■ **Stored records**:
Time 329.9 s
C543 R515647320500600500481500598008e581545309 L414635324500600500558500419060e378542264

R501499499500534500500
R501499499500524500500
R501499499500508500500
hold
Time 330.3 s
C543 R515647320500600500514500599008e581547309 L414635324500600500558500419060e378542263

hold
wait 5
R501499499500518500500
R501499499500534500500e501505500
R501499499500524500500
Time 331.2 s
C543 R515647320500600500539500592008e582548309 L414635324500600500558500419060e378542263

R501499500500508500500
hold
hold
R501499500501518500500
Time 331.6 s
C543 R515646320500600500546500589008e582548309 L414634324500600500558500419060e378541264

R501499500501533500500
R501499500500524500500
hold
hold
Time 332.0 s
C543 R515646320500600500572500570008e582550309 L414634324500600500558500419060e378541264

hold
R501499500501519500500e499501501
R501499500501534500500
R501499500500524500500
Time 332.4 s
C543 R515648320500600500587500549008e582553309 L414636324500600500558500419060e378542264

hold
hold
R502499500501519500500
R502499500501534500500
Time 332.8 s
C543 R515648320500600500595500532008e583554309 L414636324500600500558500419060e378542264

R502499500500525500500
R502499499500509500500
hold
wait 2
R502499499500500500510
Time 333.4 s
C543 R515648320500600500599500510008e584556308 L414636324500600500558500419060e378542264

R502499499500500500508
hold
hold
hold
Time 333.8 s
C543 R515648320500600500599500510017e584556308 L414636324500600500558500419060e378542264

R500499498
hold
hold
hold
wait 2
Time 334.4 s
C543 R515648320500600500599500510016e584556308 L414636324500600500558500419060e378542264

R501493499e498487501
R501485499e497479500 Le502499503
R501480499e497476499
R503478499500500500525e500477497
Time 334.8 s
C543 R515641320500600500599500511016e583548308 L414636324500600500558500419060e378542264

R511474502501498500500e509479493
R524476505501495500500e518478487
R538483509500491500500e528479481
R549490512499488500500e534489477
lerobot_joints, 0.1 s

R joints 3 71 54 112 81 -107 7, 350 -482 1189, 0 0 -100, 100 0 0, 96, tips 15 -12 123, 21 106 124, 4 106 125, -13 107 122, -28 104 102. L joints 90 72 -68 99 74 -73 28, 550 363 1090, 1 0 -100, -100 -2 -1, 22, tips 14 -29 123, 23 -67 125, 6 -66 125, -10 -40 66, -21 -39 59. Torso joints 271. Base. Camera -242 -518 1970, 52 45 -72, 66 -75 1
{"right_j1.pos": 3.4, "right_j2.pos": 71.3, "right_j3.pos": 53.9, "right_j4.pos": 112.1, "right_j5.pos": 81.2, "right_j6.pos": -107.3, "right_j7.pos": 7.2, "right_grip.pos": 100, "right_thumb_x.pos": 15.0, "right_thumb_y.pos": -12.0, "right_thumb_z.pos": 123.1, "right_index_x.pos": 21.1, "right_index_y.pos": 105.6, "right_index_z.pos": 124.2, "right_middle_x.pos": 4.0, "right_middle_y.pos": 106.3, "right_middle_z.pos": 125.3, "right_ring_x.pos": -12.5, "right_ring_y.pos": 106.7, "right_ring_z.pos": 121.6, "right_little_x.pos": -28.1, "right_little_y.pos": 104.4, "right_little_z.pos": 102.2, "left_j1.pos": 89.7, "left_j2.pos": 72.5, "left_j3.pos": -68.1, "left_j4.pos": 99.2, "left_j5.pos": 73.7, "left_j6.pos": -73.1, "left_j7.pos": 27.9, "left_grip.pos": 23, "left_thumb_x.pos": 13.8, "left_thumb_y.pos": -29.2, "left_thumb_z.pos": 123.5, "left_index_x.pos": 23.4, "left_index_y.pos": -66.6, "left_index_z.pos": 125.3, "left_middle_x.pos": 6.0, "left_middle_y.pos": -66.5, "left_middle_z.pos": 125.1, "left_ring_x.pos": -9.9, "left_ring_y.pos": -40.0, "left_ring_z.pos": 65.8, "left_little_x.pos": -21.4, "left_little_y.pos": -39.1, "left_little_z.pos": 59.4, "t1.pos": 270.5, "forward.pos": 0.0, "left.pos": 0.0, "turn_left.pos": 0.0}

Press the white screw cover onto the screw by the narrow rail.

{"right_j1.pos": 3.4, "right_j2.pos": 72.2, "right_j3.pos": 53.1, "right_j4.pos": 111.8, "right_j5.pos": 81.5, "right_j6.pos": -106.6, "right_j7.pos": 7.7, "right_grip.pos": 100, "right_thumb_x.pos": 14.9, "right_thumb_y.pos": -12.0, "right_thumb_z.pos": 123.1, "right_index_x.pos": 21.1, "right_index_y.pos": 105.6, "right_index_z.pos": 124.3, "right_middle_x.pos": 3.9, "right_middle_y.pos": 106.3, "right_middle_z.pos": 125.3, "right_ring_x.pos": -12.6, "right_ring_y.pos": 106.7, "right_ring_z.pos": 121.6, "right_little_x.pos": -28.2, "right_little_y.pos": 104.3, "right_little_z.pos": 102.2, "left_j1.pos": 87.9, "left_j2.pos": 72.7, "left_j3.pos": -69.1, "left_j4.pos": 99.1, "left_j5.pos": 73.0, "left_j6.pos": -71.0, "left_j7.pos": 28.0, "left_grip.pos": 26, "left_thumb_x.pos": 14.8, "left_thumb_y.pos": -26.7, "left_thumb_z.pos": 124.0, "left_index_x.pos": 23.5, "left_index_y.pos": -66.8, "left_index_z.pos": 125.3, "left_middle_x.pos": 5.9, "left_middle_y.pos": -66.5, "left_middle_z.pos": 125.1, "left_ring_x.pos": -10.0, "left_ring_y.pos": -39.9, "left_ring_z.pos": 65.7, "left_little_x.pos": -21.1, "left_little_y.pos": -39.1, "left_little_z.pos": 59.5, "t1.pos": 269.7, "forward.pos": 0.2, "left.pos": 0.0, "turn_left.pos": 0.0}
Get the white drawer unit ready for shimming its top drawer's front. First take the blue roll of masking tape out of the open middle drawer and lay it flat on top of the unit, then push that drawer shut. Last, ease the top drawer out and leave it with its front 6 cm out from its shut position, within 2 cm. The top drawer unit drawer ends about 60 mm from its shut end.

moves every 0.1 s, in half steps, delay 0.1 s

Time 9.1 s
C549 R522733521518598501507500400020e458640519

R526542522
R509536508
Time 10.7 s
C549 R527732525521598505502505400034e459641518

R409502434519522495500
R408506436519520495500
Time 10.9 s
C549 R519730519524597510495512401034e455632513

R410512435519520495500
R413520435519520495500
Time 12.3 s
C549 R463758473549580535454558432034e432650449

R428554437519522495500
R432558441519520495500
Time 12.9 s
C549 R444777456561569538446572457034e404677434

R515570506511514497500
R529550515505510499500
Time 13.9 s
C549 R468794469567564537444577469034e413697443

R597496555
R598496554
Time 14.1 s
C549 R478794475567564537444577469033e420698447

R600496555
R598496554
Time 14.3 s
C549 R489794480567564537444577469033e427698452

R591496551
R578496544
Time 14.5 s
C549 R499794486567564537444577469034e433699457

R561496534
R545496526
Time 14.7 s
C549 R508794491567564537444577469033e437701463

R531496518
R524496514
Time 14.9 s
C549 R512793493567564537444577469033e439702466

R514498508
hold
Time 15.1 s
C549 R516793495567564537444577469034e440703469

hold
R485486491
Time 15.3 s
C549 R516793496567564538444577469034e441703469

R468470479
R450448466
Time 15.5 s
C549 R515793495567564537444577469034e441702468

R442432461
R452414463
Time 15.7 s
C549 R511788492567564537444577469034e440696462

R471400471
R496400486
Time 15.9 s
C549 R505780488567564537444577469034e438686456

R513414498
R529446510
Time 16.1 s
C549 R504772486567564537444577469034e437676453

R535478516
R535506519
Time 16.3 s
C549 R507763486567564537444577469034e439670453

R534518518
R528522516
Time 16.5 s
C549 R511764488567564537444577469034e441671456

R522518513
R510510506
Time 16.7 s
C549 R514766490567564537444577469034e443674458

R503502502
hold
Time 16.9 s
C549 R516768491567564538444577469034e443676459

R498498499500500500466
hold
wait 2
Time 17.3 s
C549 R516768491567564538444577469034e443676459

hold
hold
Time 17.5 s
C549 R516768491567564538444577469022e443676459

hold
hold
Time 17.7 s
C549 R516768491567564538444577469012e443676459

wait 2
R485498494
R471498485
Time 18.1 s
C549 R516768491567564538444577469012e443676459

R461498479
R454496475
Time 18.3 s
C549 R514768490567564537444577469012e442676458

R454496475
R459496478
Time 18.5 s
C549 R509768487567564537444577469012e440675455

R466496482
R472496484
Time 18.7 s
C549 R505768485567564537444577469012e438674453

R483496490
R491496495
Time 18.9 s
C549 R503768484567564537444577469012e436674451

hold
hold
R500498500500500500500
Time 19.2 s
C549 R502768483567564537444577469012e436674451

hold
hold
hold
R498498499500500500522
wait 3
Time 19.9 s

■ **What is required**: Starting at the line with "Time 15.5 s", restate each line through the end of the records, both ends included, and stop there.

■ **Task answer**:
Time 15.5 s
C549 R515793495567564537444577469034e441702468

R442432461
R452414463
Time 15.7 s
C549 R511788492567564537444577469034e440696462

R471400471
R496400486
Time 15.9 s
C549 R505780488567564537444577469034e438686456

R513414498
R529446510
Time 16.1 s
C549 R504772486567564537444577469034e437676453

R535478516
R535506519
Time 16.3 s
C549 R507763486567564537444577469034e439670453

R534518518
R528522516
Time 16.5 s
C549 R511764488567564537444577469034e441671456

R522518513
R510510506
Time 16.7 s
C549 R514766490567564537444577469034e443674458

R503502502
hold
Time 16.9 s
C549 R516768491567564538444577469034e443676459

R498498499500500500466
hold
wait 2
Time 17.3 s
C549 R516768491567564538444577469034e443676459

hold
hold
Time 17.5 s
C549 R516768491567564538444577469022e443676459

hold
hold
Time 17.7 s
C549 R516768491567564538444577469012e443676459

wait 2
R485498494
R471498485
Time 18.1 s
C549 R516768491567564538444577469012e443676459

R461498479
R454496475
Time 18.3 s
C549 R514768490567564537444577469012e442676458

R454496475
R459496478
Time 18.5 s
C549 R509768487567564537444577469012e440675455

R466496482
R472496484
Time 18.7 s
C549 R505768485567564537444577469012e438674453

R483496490
R491496495
Time 18.9 s
C549 R503768484567564537444577469012e436674451

hold
hold
R500498500500500500500
Time 19.2 s
C549 R502768483567564537444577469012e436674451

hold
hold
hold
R498498499500500500522
wait 3
Time 19.9 s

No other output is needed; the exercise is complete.